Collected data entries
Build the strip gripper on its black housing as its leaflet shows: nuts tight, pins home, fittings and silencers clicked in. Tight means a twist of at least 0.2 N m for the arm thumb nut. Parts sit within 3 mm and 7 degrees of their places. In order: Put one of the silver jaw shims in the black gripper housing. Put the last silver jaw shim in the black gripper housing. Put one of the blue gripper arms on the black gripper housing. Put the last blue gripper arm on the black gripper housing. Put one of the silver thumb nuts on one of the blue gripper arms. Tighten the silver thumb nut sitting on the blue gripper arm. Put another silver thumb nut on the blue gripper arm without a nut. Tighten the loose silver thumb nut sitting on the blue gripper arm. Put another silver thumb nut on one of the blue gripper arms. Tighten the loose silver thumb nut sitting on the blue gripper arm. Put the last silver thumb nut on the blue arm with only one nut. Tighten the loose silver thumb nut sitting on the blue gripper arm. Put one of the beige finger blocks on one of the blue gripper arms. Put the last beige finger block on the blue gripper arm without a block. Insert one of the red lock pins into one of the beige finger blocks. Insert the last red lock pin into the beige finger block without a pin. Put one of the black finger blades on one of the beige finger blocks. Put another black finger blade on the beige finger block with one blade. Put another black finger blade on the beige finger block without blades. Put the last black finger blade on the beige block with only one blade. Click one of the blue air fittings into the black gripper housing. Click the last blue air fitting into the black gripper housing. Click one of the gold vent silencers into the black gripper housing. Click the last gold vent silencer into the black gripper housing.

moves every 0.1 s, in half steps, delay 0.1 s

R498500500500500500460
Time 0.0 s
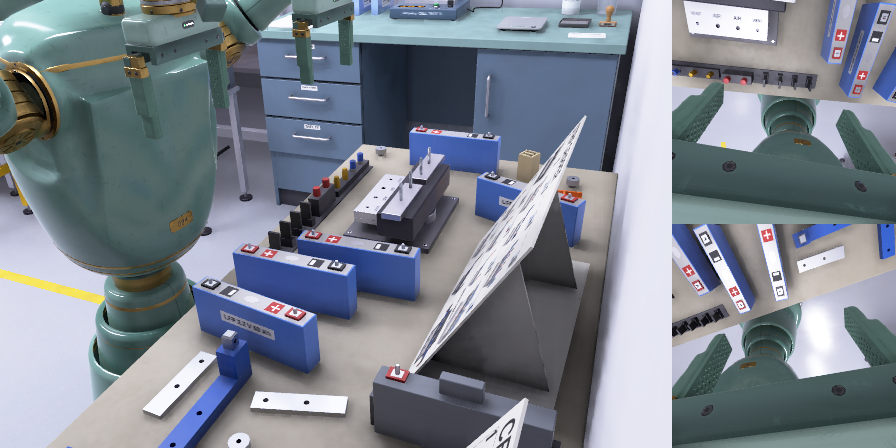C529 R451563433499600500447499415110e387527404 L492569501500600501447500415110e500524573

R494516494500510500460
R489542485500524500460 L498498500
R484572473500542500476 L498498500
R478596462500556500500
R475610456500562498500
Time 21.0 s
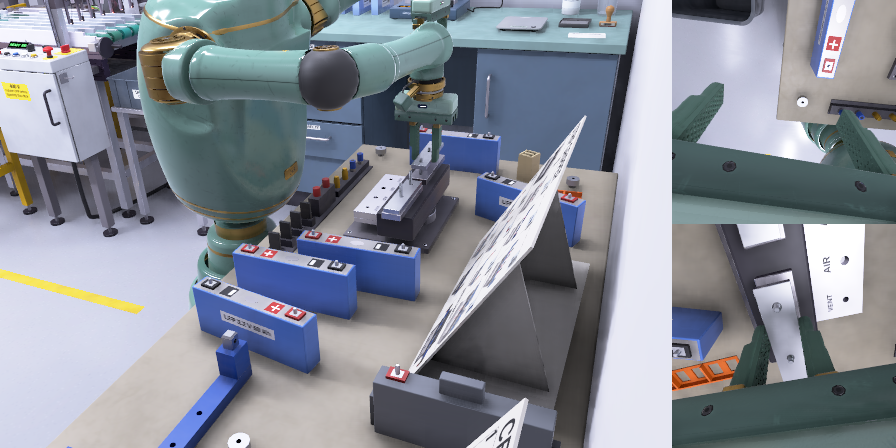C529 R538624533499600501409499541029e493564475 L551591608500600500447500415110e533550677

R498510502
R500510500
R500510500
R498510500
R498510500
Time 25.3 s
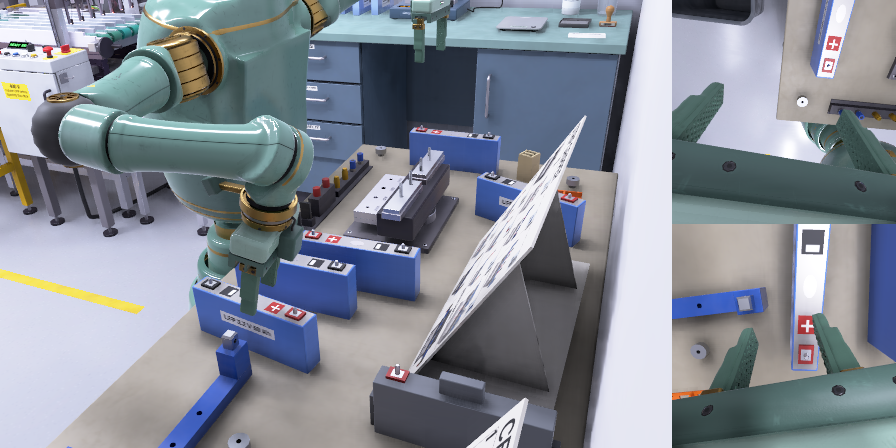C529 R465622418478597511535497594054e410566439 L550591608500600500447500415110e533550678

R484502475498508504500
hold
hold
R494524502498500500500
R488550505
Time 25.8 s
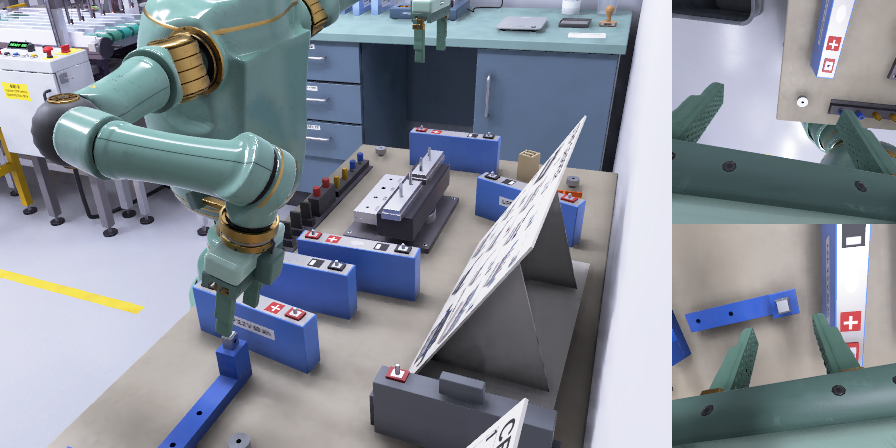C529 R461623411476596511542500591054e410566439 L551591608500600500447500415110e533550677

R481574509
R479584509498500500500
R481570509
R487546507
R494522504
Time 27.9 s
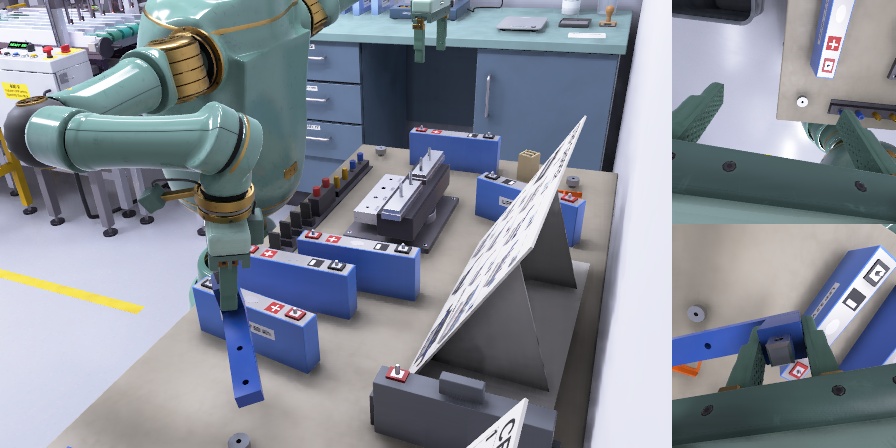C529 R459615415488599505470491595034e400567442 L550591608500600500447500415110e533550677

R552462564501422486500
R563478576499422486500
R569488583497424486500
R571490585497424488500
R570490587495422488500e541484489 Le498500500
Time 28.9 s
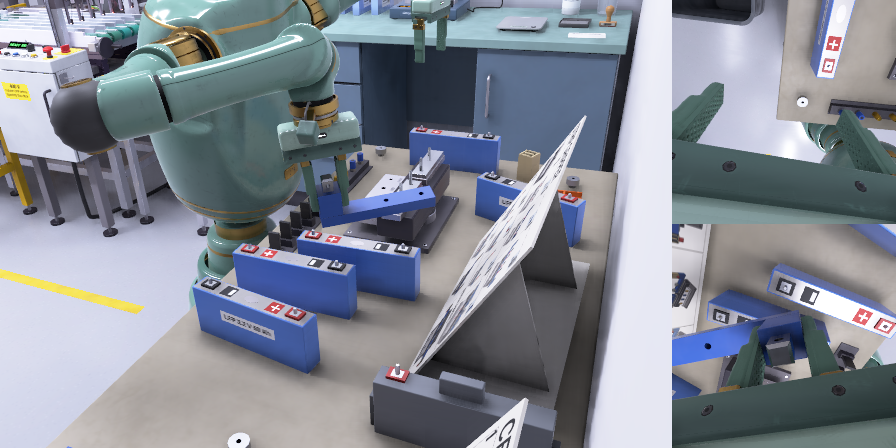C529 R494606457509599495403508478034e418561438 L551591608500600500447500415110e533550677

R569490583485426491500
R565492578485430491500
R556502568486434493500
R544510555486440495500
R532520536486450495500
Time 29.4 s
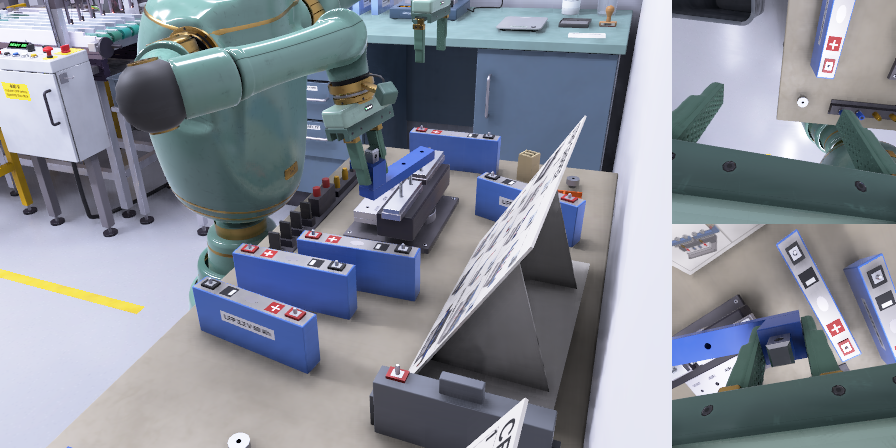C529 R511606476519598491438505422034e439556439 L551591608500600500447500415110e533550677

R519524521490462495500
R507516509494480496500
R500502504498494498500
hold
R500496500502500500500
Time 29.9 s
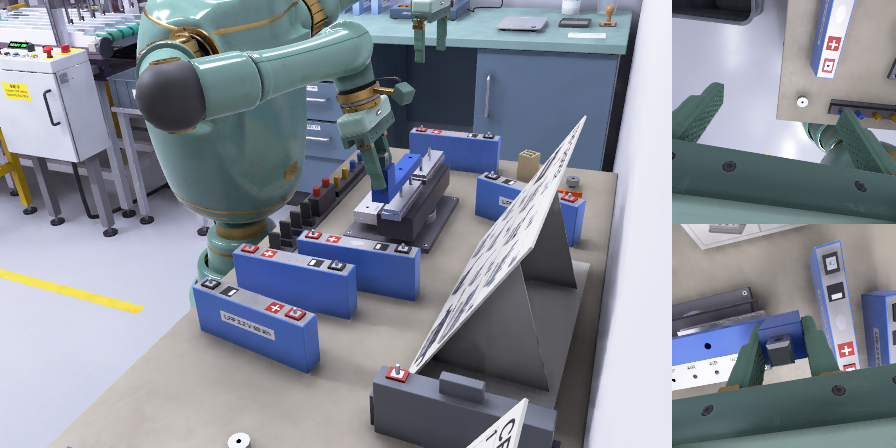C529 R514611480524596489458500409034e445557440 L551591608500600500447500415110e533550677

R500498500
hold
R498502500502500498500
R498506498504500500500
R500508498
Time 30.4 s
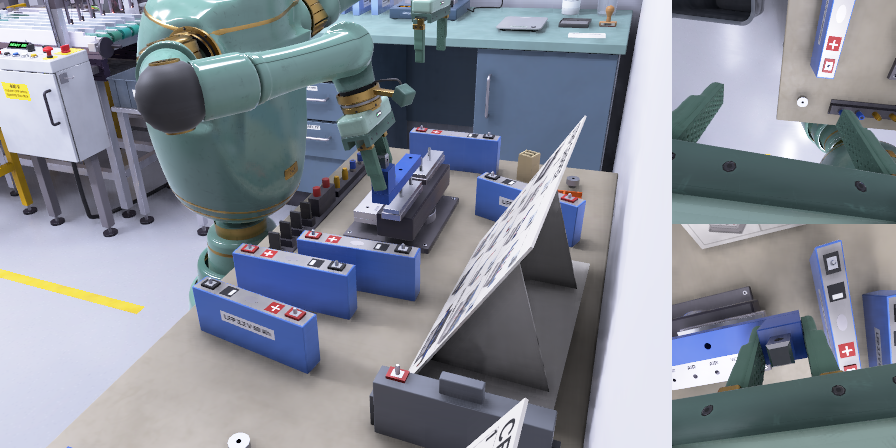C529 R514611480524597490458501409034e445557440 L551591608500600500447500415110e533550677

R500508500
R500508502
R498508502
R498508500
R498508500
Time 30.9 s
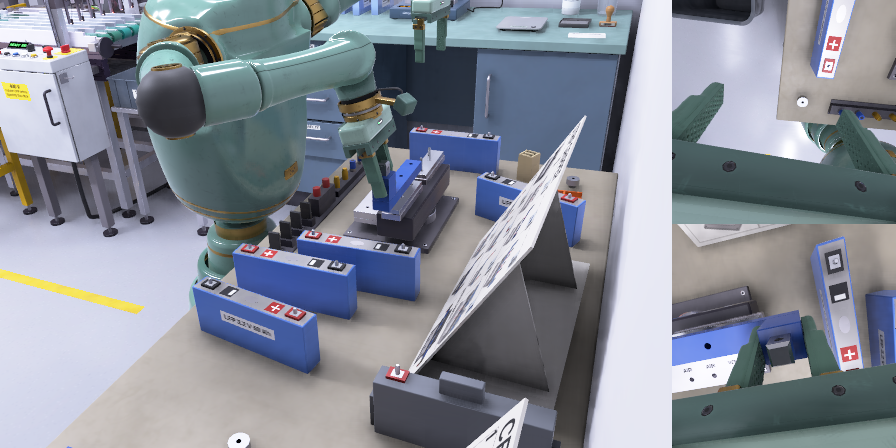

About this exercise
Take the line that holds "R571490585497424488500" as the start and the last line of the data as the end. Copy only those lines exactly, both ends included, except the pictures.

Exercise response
R571490585497424488500
R570490587495422488500e541484489 Le498500500
Time 28.9 s
C529 R494606457509599495403508478034e418561438 L551591608500600500447500415110e533550677

R569490583485426491500
R565492578485430491500
R556502568486434493500
R544510555486440495500
R532520536486450495500
Time 29.4 s
C529 R511606476519598491438505422034e439556439 L551591608500600500447500415110e533550677

R519524521490462495500
R507516509494480496500
R500502504498494498500
hold
R500496500502500500500
Time 29.9 s
C529 R514611480524596489458500409034e445557440 L551591608500600500447500415110e533550677

R500498500
hold
R498502500502500498500
R498506498504500500500
R500508498
Time 30.4 s
C529 R514611480524597490458501409034e445557440 L551591608500600500447500415110e533550677

R500508500
R500508502
R498508502
R498508500
R498508500
Time 30.9 s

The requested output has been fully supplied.